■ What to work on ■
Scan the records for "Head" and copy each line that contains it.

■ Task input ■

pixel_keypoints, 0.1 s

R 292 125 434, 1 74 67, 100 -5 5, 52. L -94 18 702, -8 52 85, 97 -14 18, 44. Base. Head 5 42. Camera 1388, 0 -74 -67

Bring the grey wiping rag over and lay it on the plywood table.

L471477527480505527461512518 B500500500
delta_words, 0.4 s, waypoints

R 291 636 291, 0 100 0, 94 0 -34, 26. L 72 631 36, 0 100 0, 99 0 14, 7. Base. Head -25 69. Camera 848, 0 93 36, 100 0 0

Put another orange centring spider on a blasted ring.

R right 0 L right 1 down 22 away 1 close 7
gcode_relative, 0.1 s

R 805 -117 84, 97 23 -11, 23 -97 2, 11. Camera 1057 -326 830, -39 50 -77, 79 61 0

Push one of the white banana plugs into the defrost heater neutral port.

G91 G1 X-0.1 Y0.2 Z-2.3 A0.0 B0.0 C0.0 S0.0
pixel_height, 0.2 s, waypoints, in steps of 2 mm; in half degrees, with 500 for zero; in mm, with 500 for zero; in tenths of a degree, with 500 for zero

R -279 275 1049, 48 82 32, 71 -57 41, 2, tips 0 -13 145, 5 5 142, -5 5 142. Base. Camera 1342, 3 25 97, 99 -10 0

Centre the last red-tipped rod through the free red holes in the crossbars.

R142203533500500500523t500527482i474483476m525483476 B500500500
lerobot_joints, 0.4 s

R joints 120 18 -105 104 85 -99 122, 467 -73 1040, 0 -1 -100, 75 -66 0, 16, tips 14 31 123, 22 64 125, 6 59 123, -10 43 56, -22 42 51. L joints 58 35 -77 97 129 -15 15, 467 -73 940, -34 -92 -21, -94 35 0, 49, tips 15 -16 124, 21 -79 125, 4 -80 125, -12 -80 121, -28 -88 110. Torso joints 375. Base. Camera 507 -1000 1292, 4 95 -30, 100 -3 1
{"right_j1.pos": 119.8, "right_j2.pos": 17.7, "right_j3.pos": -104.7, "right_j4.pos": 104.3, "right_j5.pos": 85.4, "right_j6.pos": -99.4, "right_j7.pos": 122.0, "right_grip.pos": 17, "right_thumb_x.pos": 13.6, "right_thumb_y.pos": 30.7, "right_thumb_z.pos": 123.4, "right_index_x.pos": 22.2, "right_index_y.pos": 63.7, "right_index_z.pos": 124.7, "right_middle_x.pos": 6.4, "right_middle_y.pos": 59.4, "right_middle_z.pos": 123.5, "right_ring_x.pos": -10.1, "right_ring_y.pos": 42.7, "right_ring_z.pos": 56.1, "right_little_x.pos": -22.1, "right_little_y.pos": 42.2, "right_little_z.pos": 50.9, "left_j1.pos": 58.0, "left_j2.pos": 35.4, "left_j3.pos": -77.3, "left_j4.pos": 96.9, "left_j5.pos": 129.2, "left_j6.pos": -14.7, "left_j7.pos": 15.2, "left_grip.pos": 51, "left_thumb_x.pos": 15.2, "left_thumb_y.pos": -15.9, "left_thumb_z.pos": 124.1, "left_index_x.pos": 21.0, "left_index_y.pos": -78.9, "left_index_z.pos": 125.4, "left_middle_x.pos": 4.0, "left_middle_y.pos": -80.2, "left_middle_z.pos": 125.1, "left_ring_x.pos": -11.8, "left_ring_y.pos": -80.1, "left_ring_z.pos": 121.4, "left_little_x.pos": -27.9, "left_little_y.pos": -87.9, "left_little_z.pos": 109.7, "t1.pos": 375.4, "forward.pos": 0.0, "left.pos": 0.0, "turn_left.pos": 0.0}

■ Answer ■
R 292 125 434, 1 74 67, 100 -5 5, 52. L -94 18 702, -8 52 85, 97 -14 18, 44. Base. Head 5 42. Camera 1388, 0 -74 -67
R 291 636 291, 0 100 0, 94 0 -34, 26. L 72 631 36, 0 100 0, 99 0 14, 7. Base. Head -25 69. Camera 848, 0 93 36, 100 0 0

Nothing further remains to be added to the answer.